In Matteo Greco, research analyst at Fineqia’s opinion, the market has already priced these expectations in. Furthermore, the downside risk of a rejection is greater than the upside risk of an approval, according to Greco.

He said: “Of course, an approval would have a positive uptrend immediately… but I am pretty convinced a rejection would have a bigger impact on the downside, in the short term at least.”

The SEC has a 10 January deadline to grant approval for 21Shares’ ETF application, when the regulator is expected to either grant sweeping approvals or sweeping rejections of all applications on the table.

Catalyst Three: Macroeconomic pivot

Bitcoin was born out of the 2008 financial crisis. This means bitcoin is currently facing one thing it has never had to face in its 15-year lifetime: soaring interest rates.

As central banks across the world have reined in fiscal policy to get a grip on inflation, so too have the risk-on markets been reined in.

Now that interest rates have likely peaked as inflation has cooled off, there is little to no prior data to suggest how bitcoin might react.

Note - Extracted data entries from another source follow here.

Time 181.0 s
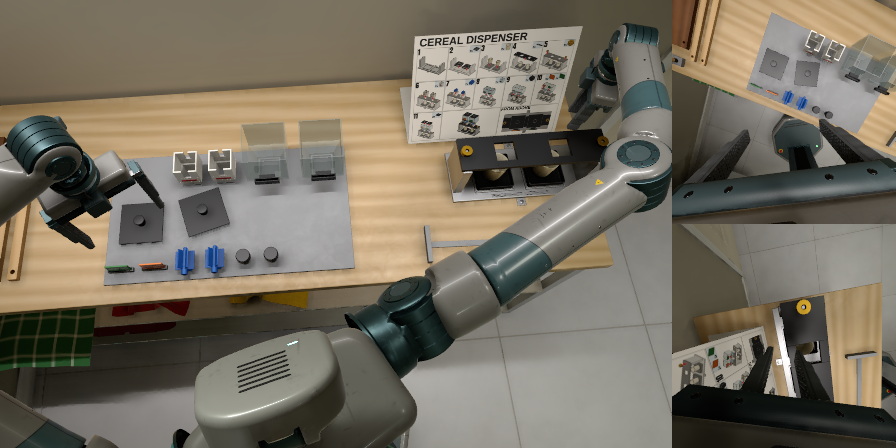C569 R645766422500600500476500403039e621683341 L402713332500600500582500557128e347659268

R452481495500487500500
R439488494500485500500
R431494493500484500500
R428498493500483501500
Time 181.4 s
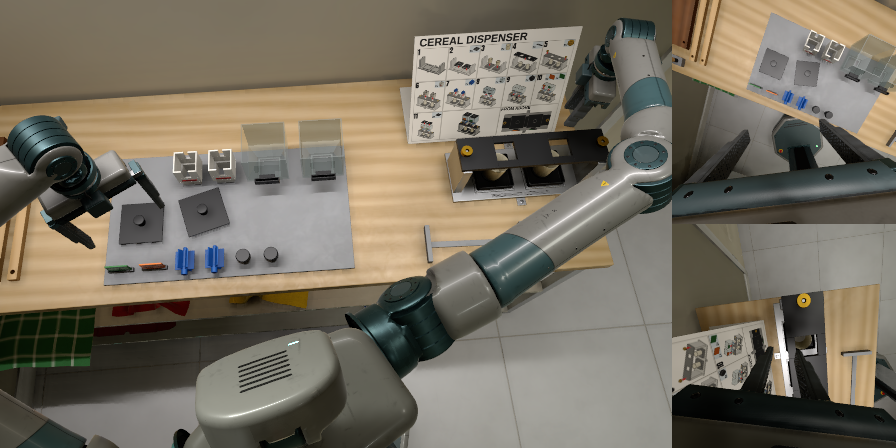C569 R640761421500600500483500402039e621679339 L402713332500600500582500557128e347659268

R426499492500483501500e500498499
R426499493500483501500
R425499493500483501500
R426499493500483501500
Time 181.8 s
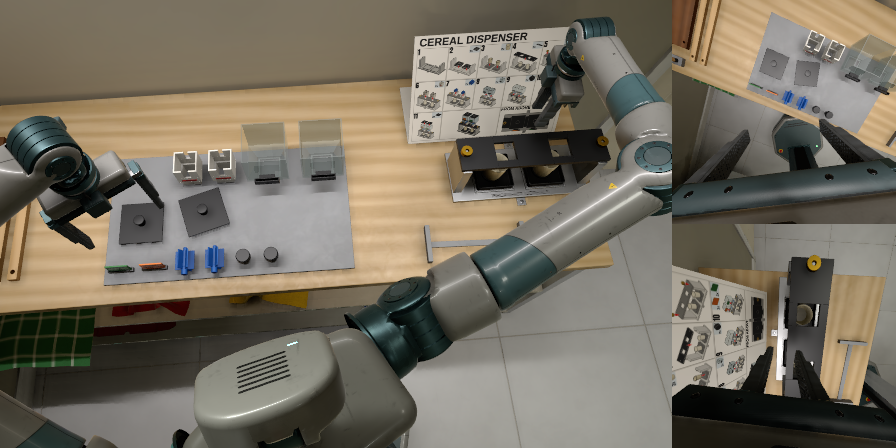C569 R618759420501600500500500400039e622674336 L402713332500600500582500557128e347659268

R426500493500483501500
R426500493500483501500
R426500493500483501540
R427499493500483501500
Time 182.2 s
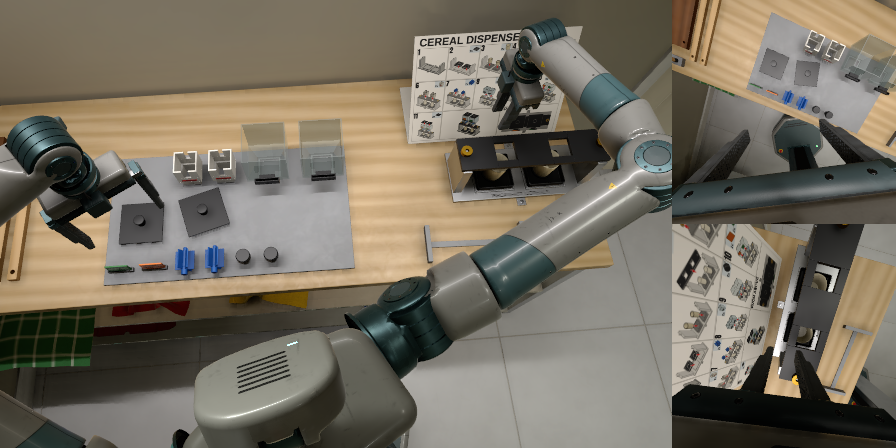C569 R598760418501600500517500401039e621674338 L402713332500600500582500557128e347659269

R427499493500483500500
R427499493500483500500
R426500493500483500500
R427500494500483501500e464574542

There is every chance that, as investors start withdrawing from the bond markets as fixed-income rates fall off, some of this money is likely to find its way into the crypto markets.

When that might be though, is a matter of speculation, with a ‘higher-for-longer’ interest rate narrative starting to take hold.

A cooling off of monetary policy could also result in a cooling of the US dollar; a bullish prospect for the BTC/USD pair.

Catalyst Four: Technical indicators

Technical analysis is great in that trend lines and signals can be drawn and manipulated to fit any narrative you want. Astrology for markets, as they say.

Regardless, trend lines point to both a short-term and mid-term upswing in bitcoin’s price.

The orange line on the graph below represents bitcoin’s average closing price over the past 200 days, while the green line represents bitcoin’s average closing price over the past.

Both are moving higher, indicating bullishness in both the short and mid-term bitcoin spot price.

Credit: Binance.com

A ‘golden cross’ occurs when the 50-day moving average (MA) crosses above the 200-day MA. This supposedly indicates an emerging bull run, though once again, the propensity for finding methods in market madness cannot be ignored.

Both of the 2021 bull runs came after a golden cross, as did the March rally earlier this year, though at vastly different intervals.

The momentum indicators are less bullish, with the relative strength index (RSI) showing a recent overbought period which could mean bitcoin’s currently elevated price is running out of steam.

What does this all mean?

For every bullish catalyst, there is at least one sceptical take on the matter. Can bitcoin reach $100,000?

It is certainly possible, but we all know by now that the cryptocurrency markets are impossible to predict.

Just like any other field of investing, it pays to do your own research and plot your own course.